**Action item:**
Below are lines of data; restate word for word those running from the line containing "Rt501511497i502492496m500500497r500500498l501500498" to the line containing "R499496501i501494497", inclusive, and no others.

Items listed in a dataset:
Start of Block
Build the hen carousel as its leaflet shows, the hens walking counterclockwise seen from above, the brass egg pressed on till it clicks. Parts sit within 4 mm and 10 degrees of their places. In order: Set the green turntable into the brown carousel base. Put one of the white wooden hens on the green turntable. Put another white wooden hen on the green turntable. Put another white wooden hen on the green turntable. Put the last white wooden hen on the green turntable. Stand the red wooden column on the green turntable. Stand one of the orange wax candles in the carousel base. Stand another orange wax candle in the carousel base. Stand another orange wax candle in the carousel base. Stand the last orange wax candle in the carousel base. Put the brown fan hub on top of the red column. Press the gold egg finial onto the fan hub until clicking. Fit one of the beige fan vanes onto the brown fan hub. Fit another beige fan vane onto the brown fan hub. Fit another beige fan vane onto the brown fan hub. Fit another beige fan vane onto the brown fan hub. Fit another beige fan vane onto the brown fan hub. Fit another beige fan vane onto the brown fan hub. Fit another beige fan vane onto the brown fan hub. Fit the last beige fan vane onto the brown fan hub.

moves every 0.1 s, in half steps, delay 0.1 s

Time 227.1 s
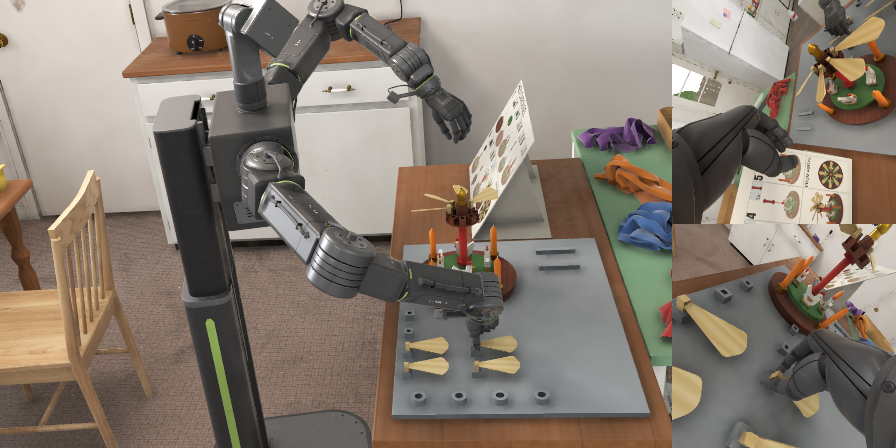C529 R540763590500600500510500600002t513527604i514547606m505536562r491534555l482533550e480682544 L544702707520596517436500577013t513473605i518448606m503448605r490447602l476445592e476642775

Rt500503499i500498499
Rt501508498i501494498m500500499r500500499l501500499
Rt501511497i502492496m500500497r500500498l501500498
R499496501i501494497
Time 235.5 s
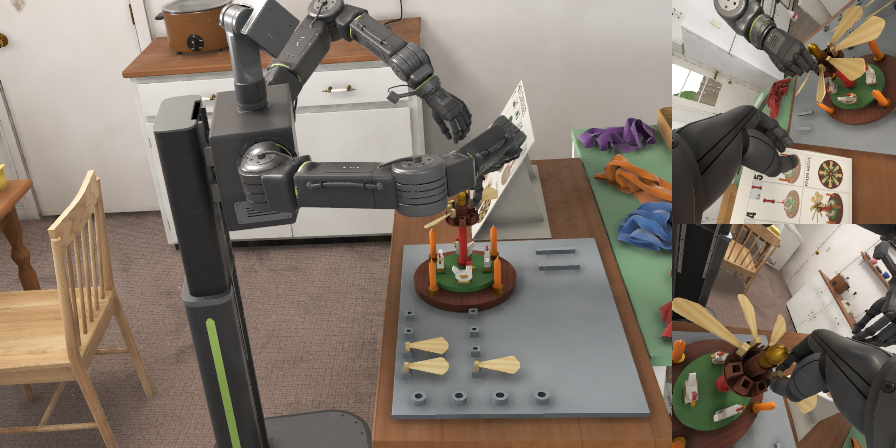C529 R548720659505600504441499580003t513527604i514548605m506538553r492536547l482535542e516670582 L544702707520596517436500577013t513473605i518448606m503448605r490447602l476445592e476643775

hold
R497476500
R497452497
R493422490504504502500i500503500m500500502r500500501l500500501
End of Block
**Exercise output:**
Rt501511497i502492496m500500497r500500498l501500498
R499496501i501494497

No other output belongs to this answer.